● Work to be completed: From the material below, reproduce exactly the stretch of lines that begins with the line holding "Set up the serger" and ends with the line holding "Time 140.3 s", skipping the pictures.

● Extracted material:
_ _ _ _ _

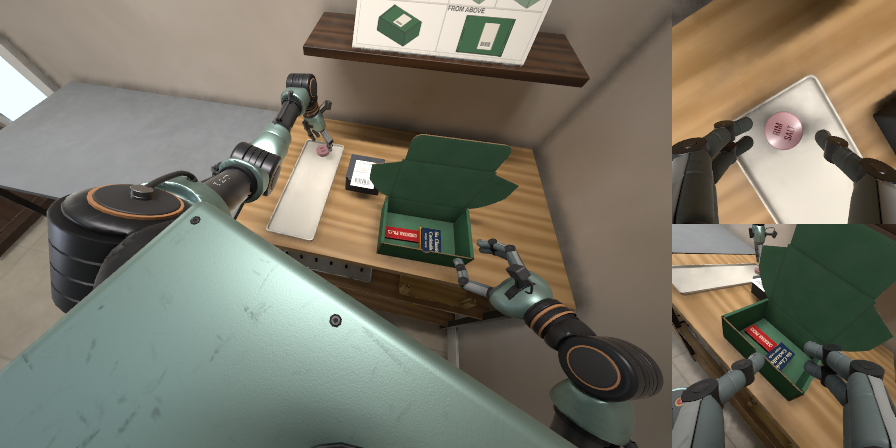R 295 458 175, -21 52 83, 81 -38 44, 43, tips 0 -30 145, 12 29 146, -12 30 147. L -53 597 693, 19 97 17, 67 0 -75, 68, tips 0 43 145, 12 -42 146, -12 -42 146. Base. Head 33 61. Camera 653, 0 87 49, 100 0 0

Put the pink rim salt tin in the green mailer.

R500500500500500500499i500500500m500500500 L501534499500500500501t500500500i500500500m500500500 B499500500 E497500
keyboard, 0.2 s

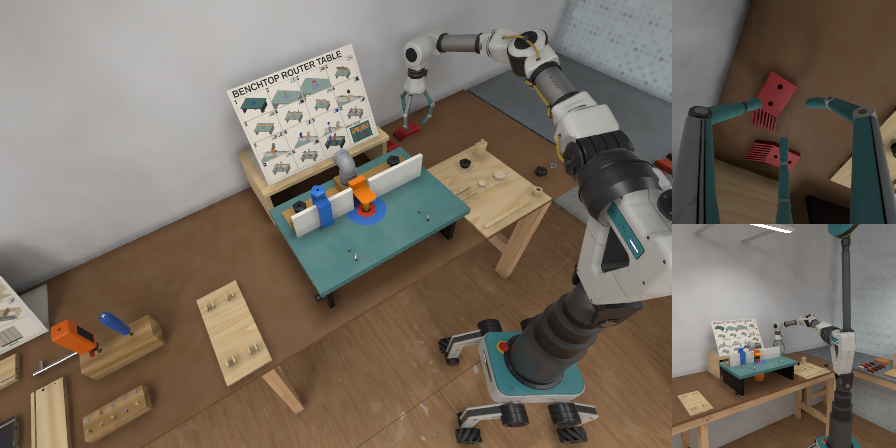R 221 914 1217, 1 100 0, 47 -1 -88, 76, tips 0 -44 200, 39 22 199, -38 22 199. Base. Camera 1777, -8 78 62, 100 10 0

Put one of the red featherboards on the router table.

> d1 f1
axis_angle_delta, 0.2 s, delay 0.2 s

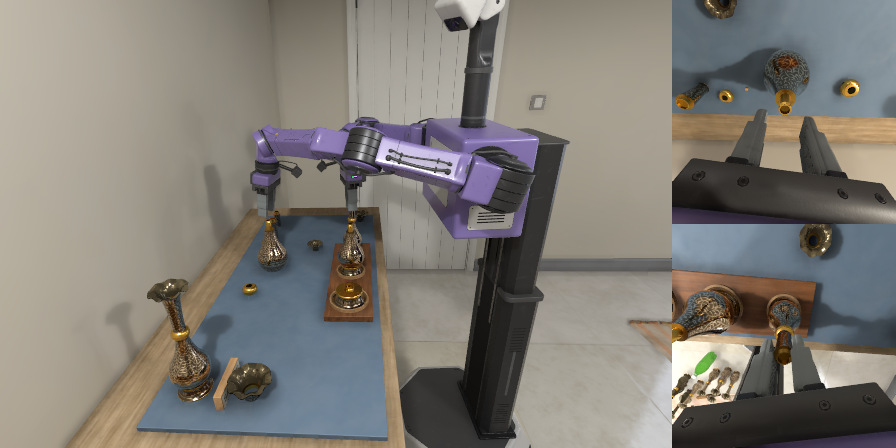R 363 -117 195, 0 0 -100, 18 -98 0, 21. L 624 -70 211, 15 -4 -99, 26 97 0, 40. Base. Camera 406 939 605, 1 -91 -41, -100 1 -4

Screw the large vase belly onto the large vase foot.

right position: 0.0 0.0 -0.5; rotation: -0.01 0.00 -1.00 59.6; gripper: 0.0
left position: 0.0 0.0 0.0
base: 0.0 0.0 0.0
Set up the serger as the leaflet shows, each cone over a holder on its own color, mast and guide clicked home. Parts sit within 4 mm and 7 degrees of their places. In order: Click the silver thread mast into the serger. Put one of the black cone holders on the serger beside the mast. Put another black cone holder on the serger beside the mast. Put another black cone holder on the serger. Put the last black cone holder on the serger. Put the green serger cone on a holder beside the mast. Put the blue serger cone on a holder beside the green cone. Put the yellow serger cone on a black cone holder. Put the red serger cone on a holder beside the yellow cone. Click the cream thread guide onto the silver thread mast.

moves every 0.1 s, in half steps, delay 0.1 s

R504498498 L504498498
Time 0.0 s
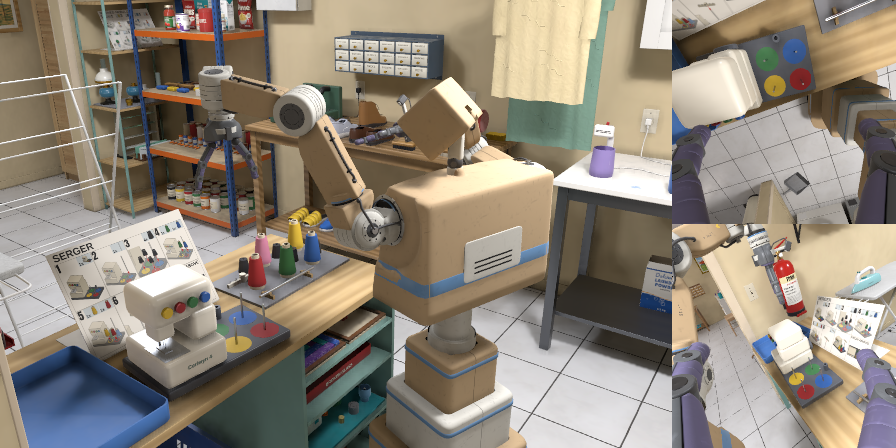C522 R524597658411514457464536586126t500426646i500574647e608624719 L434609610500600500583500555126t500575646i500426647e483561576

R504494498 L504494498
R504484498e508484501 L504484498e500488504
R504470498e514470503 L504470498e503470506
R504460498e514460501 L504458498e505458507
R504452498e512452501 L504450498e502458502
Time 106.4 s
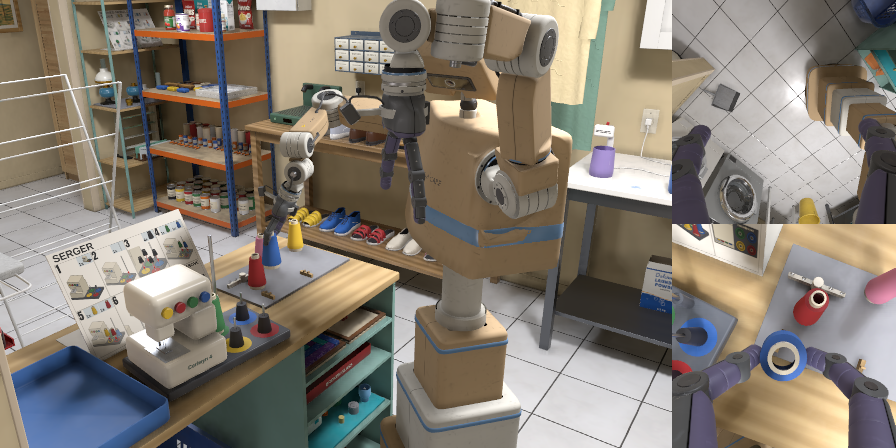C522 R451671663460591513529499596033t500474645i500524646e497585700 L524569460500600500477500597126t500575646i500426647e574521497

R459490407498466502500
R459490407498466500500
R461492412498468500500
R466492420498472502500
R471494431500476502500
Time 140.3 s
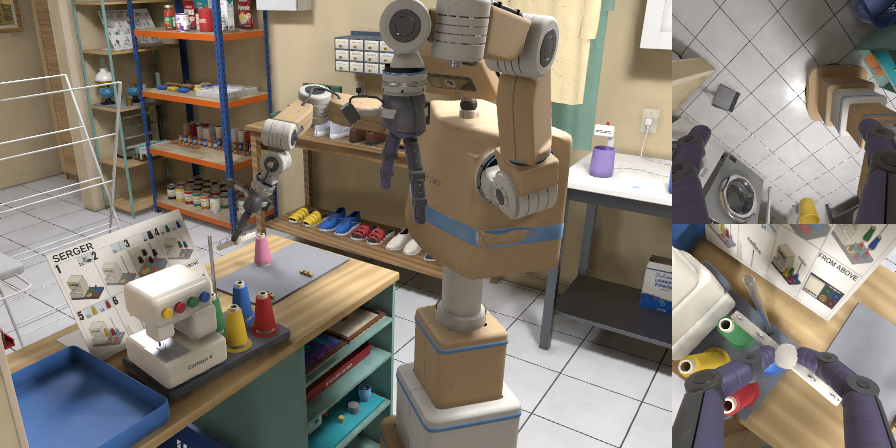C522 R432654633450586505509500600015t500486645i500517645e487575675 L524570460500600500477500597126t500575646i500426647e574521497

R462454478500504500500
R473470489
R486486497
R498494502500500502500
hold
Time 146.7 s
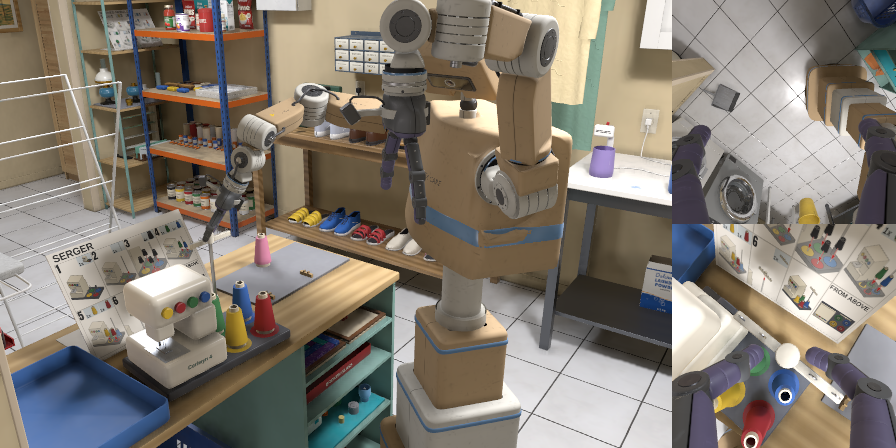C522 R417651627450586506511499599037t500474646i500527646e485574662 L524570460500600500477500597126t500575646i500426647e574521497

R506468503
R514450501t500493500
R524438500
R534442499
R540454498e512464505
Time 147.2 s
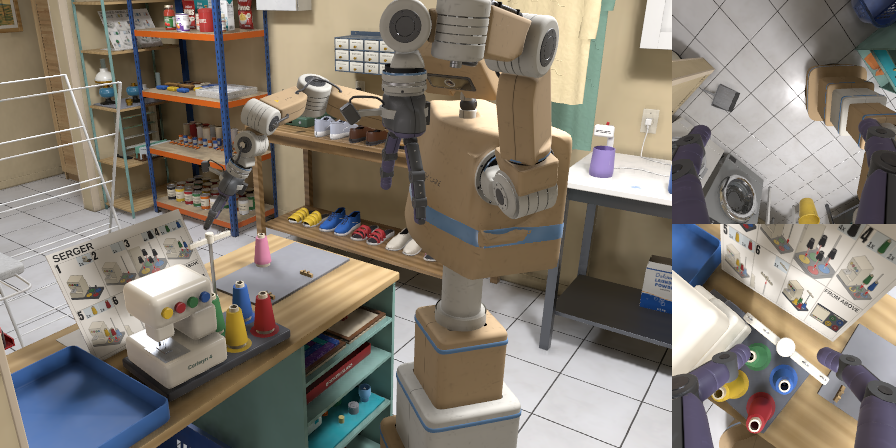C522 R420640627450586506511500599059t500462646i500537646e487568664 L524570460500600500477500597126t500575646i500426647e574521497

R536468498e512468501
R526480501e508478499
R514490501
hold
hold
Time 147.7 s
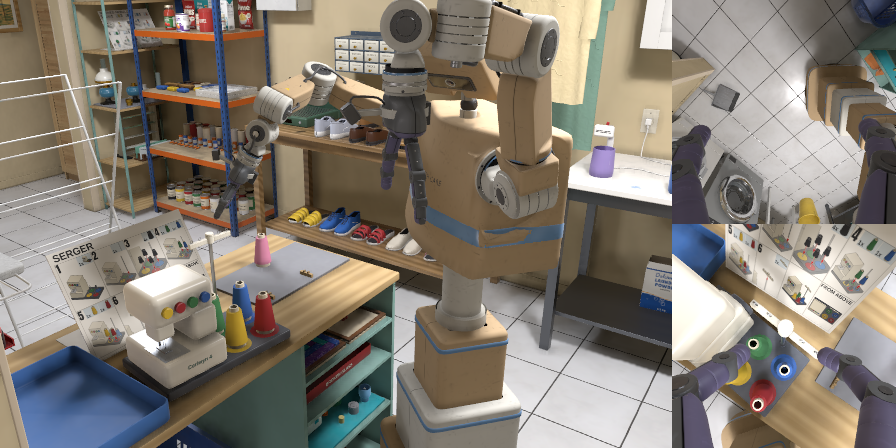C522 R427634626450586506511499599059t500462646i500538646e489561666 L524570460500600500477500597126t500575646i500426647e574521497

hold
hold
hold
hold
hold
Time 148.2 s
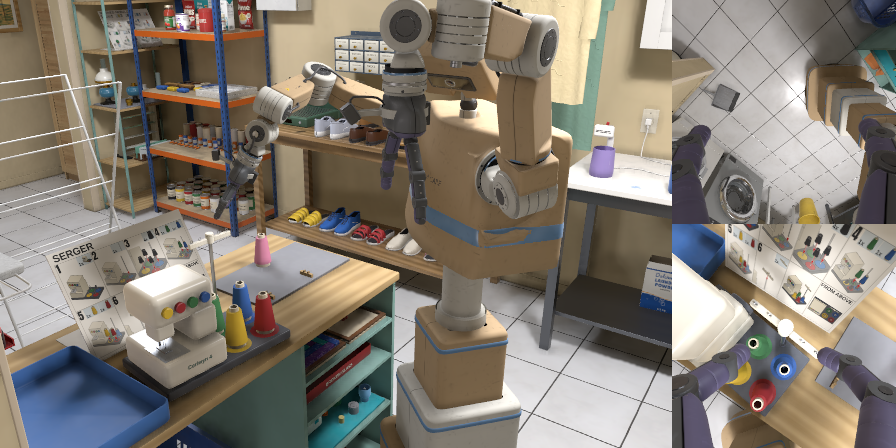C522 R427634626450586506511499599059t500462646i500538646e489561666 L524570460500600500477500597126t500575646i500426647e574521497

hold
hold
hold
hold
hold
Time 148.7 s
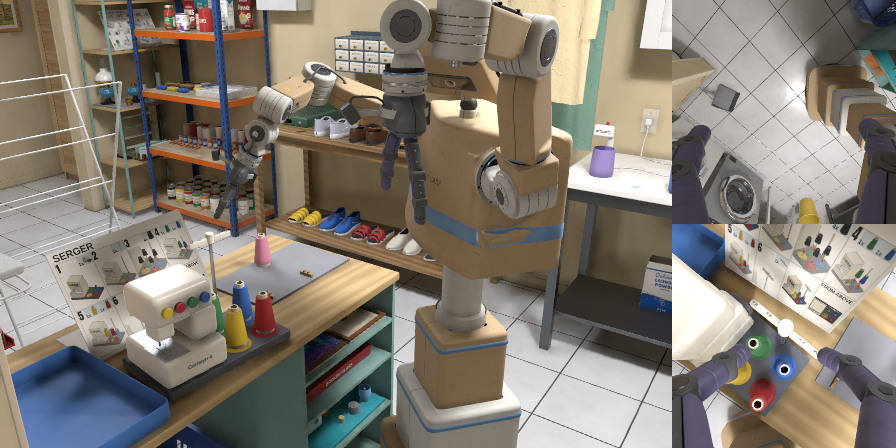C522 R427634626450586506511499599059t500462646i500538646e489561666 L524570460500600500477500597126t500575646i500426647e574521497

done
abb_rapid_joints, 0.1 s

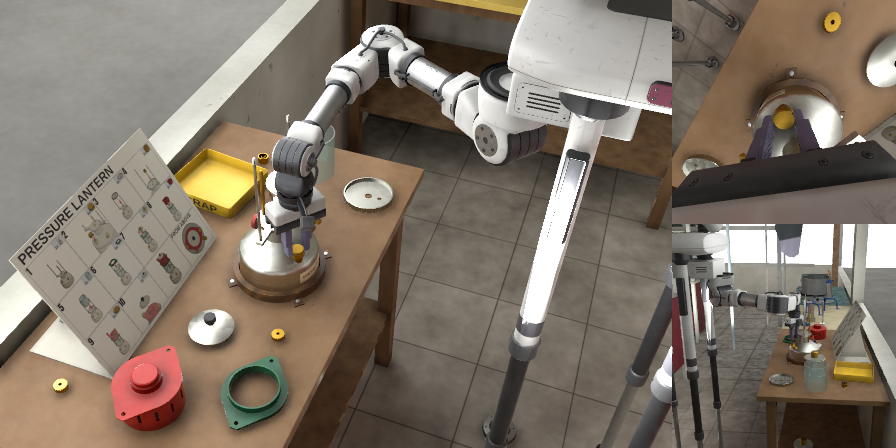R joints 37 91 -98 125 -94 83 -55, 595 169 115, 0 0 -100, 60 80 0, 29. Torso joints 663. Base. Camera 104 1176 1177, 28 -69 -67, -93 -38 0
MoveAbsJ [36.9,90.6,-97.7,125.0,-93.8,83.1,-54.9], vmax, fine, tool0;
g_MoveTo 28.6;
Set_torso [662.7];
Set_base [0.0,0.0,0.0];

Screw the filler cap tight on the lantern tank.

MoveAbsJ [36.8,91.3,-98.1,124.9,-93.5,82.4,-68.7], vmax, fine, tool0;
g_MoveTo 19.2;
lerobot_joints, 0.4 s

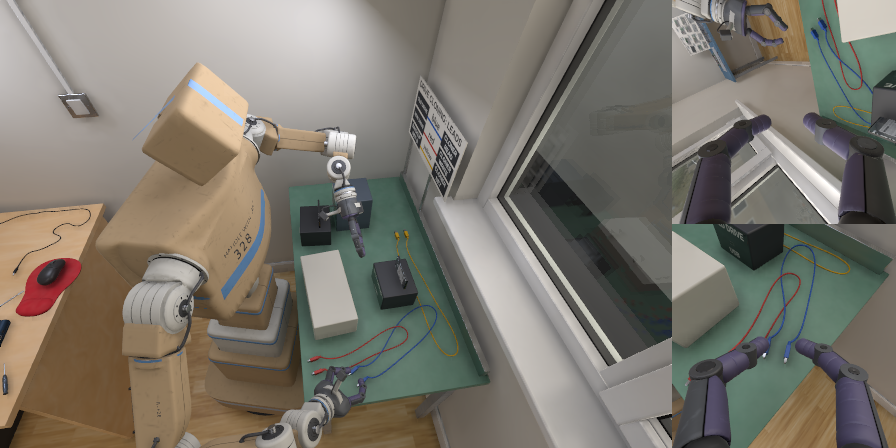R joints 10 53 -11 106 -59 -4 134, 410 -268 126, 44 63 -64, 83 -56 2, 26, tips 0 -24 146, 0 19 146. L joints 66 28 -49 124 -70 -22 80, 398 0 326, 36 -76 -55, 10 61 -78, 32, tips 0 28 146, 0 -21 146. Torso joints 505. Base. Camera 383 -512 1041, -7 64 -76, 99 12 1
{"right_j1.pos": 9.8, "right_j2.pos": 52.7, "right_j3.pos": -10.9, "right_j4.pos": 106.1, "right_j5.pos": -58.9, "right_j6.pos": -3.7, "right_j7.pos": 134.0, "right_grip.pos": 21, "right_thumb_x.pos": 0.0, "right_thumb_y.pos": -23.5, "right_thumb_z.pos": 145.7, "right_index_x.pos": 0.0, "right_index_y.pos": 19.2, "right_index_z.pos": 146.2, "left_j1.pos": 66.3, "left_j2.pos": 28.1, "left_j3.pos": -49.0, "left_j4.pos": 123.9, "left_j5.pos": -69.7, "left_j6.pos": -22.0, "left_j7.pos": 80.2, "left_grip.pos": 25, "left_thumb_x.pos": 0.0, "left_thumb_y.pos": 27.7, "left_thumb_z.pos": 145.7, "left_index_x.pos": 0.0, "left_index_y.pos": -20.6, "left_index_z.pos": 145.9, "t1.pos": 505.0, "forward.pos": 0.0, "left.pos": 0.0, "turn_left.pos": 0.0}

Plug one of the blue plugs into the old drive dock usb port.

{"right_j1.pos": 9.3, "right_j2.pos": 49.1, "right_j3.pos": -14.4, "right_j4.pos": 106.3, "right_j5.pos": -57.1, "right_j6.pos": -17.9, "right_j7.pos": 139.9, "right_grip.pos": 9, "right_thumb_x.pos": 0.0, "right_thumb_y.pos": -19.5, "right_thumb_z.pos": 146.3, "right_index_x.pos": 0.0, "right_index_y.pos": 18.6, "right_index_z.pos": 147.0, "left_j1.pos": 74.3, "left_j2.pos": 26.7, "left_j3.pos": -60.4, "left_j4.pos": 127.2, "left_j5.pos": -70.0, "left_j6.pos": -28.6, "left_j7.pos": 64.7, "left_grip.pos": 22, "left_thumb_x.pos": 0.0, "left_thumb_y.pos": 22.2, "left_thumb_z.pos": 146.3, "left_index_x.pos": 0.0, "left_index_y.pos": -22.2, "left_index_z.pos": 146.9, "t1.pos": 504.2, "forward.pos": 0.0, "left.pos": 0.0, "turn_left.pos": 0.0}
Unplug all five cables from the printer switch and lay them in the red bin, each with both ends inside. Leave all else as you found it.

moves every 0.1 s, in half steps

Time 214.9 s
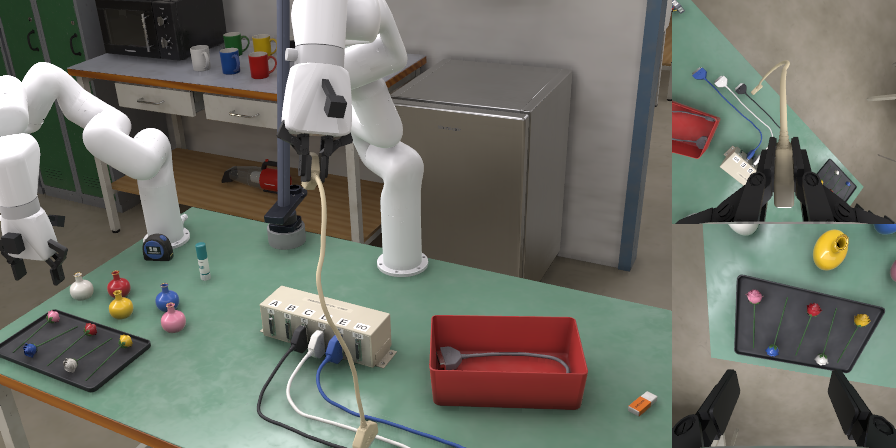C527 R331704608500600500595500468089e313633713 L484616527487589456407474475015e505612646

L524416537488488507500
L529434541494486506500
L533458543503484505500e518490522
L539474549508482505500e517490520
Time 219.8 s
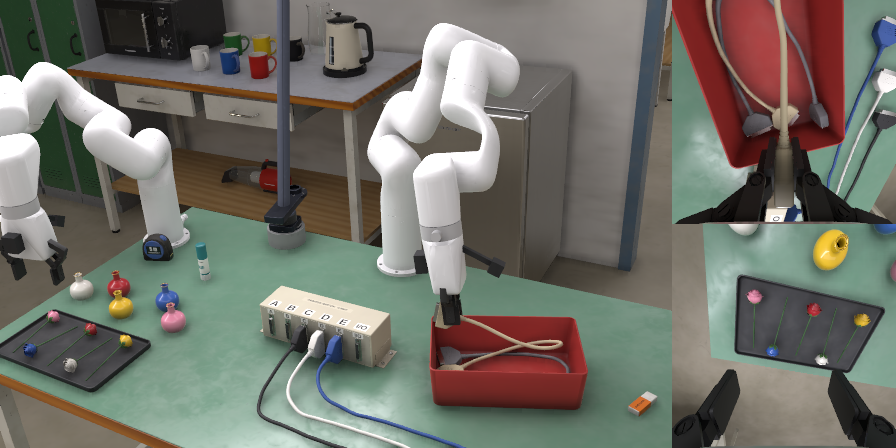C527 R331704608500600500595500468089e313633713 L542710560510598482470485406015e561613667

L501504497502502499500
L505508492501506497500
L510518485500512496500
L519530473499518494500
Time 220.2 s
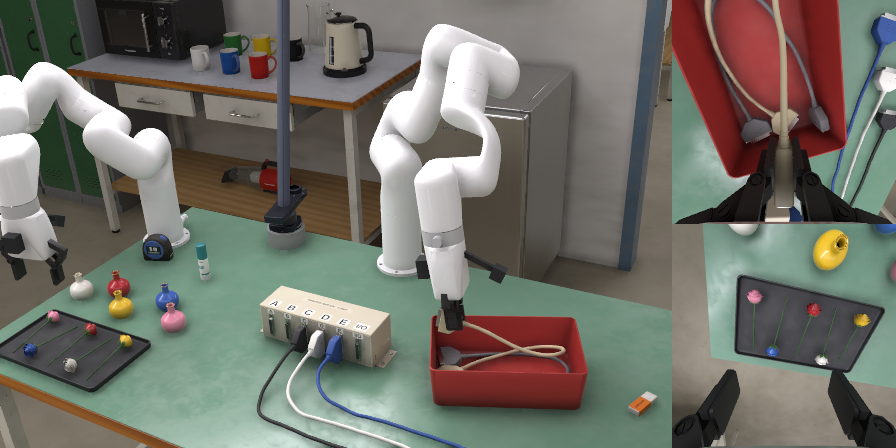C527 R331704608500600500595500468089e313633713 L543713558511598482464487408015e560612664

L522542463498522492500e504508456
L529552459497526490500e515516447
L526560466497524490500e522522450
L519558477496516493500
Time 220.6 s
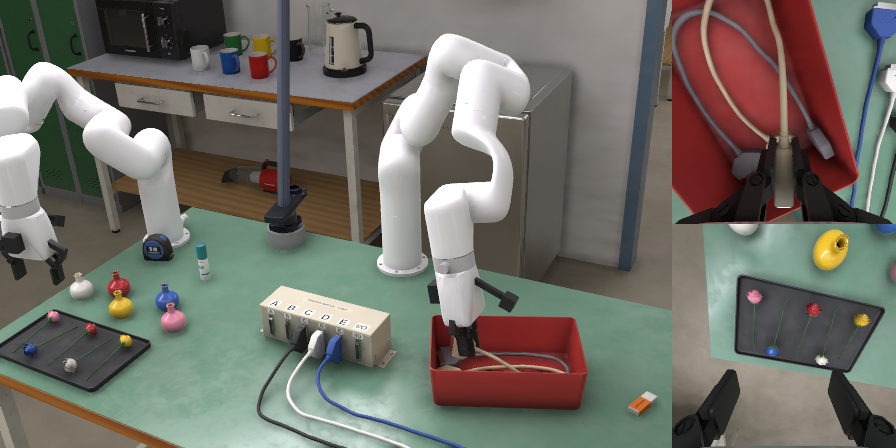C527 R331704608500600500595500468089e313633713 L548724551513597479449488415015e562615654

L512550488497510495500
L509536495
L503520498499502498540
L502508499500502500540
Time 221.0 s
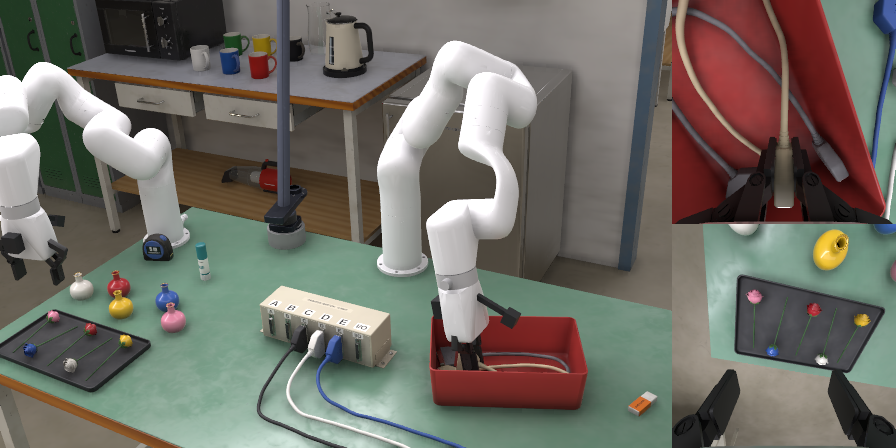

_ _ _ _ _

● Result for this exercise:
Set up the serger as the leaflet shows, each cone over a holder on its own color, mast and guide clicked home. Parts sit within 4 mm and 7 degrees of their places. In order: Click the silver thread mast into the serger. Put one of the black cone holders on the serger beside the mast. Put another black cone holder on the serger beside the mast. Put another black cone holder on the serger. Put the last black cone holder on the serger. Put the green serger cone on a holder beside the mast. Put the blue serger cone on a holder beside the green cone. Put the yellow serger cone on a black cone holder. Put the red serger cone on a holder beside the yellow cone. Click the cream thread guide onto the silver thread mast.

moves every 0.1 s, in half steps, delay 0.1 s

R504498498 L504498498
Time 0.0 s
C522 R524597658411514457464536586126t500426646i500574647e608624719 L434609610500600500583500555126t500575646i500426647e483561576

R504494498 L504494498
R504484498e508484501 L504484498e500488504
R504470498e514470503 L504470498e503470506
R504460498e514460501 L504458498e505458507
R504452498e512452501 L504450498e502458502
Time 106.4 s
C522 R451671663460591513529499596033t500474645i500524646e497585700 L524569460500600500477500597126t500575646i500426647e574521497

R459490407498466502500
R459490407498466500500
R461492412498468500500
R466492420498472502500
R471494431500476502500
Time 140.3 s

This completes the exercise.